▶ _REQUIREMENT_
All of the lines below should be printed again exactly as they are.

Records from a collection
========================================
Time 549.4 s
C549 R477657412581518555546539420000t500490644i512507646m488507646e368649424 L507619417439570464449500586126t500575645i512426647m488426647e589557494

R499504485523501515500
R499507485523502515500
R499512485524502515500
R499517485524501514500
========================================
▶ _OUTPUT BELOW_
Time 549.4 s
C549 R477657412581518555546539420000t500490644i512507646m488507646e368649424 L507619417439570464449500586126t500575645i512426647m488426647e589557494

R499504485523501515500
R499507485523502515500
R499512485524502515500
R499517485524501514500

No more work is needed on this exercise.